Menurutnya, 95 persen masyarakat NTB adalah Muslim, otomatis standar halal sudah dilakukan oleh mereka. Wisata syariah atau halal tourism sudah menjadi bagian dari kehidupan sehari-hari masyarakat NTB. “ Tapi kami terus melakukan sosialisasi halal kepada para pelaku usaha, termasuk di kawasan Pantai Senggigi,” kata Taufan kepada MySharing, Selasa (30/9).
Daya Tarik Pantai Senggigi
Seperti diketahui, Lombok Lombok memiliki wisata alam indah yang terkenal di dunia dan ramai dengan dunia malamnya. Tapi Lombok juga mempunyai kultur Islami yang cukup kental dan ditetapkan sebagai Destinasi Wisata Syariah oleh Kemenparakraf pada 2013 lalu.
Pantai Senggigi, salah satu wisata alam yang ramah terhadap wisatawan Muslim. Keindahan panorama pantai ini berombak tidak besar, serta air lautnya pun jernih dan bersih. Anda dapat melihat langsung kawanan ikan yang berenang dengan bebasnya di laut Senggigi. Kehidupan terumbu karang di pantai ini masih terpelihara sampai sekarang. Hal ini menjadikan salah satu wisata di Lombok ini tujuan snorkeling yang diminati banyak kalangan.

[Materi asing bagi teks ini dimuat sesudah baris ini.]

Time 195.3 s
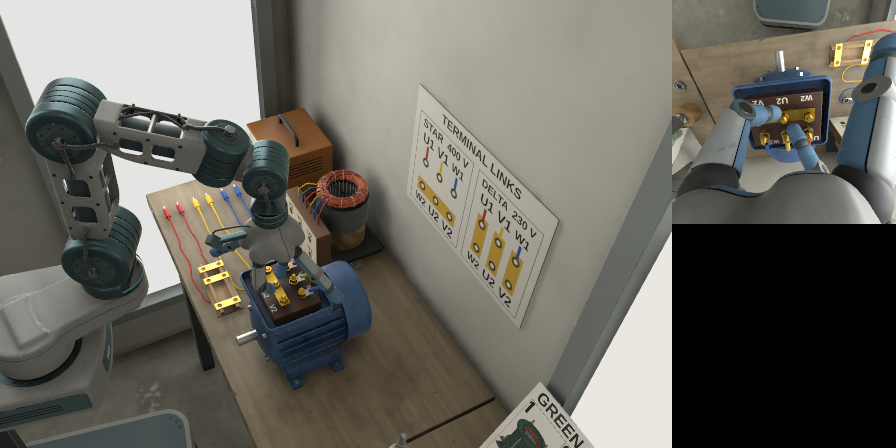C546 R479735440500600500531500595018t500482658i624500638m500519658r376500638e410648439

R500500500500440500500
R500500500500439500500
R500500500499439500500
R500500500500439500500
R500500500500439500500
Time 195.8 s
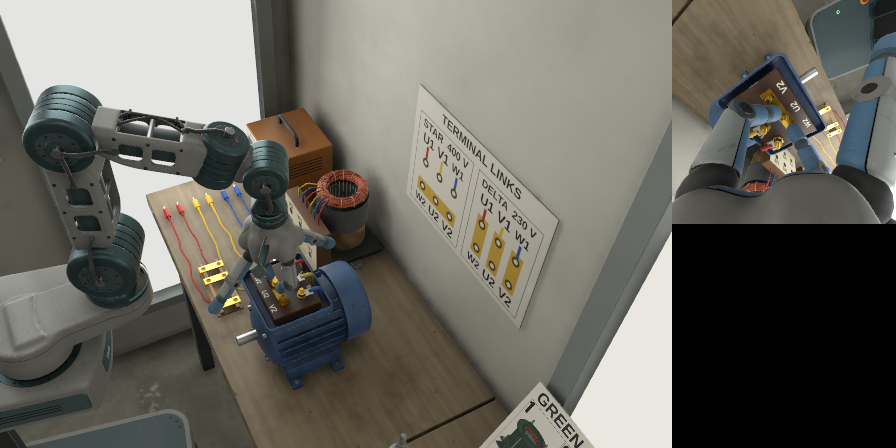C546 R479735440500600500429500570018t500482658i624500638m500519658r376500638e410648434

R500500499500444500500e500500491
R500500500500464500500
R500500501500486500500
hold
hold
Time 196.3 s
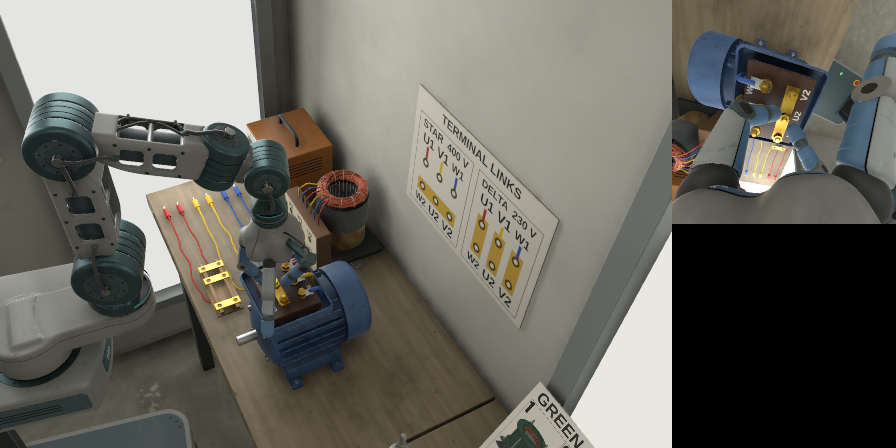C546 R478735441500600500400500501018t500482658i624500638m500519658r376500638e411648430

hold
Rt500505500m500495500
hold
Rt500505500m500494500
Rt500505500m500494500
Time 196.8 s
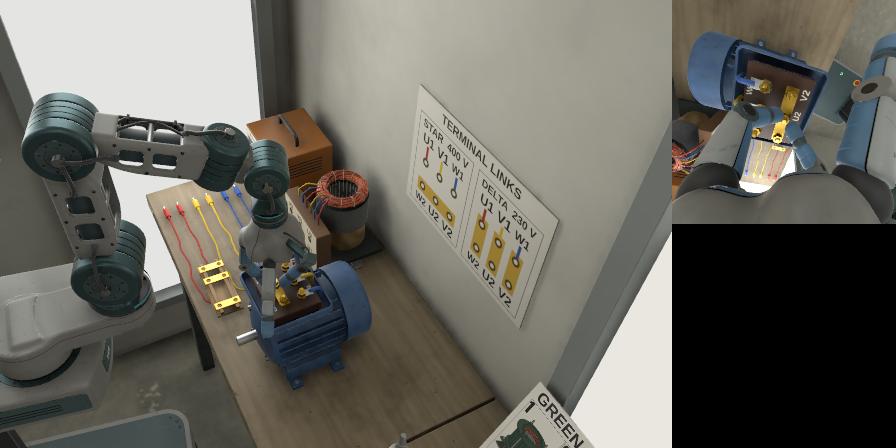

Pantai Senggigi memiliki garis pantai yang panjang dan sangat indah. Sejauh Anda memandang, garis pantainya, terlihat gradasi warna pasir dari hitam ke putih. Dengan garis pantai yang panjang itu pula, pilihan aktivitas jogging menjadi salah satu kegiatan yang digemari di pantai Senggigi. Di kala sore, Anda bisa bersantai di tepi pantai sambil menikmati tenggelamnya matahari di Senggigi.
Anda juga tidak perlu khawatir soal makanan dan minuman di tempat wisata ini. Pantai Senggigi adalah salah satu tempat wisata yang difasilitasi secara lengkap, baik hotel dan restoran. Meskipun belum semua restoran memiliki sertifikasi halal, Anda bisa dengan mudah mengenali mana resto yang sudah halal dan mana yang belum.
Akses Ke Pantai Senggigi
Perjalanan ke Pantai Senggigi dapat ditempuh dari kota Mataram. Jika Anda sudah mendarat di bandara udara Selaparang Mataram, maka perjalanan ke Pantai Senggigi dilanjutkan dengan naik kendaraan umum dengan memakan waktu kurang lebih 30-50 menit. Ongkos kendaraan umunya pun sangat murah hanya tiga ribu rupiah.
Setelah tiba di Senggigi, Anda tinggal berjalan kaki selama kira-kira 3 menit untuk dapat tiba di pantai tersebut. Sambil berjalan kaki, Anda akan menjumpai banyak warung dan toko makanan penjual aneka souvenir dan lainnya. Nah, dikawasan inilah konsep halal mulai diperkenalkan oleh Pemerintah Kabupaten Lombok Barat dan MUI yang gencar mensosialisasikan akan pentingnya halal bagi pengunjung Pantai Senggigi.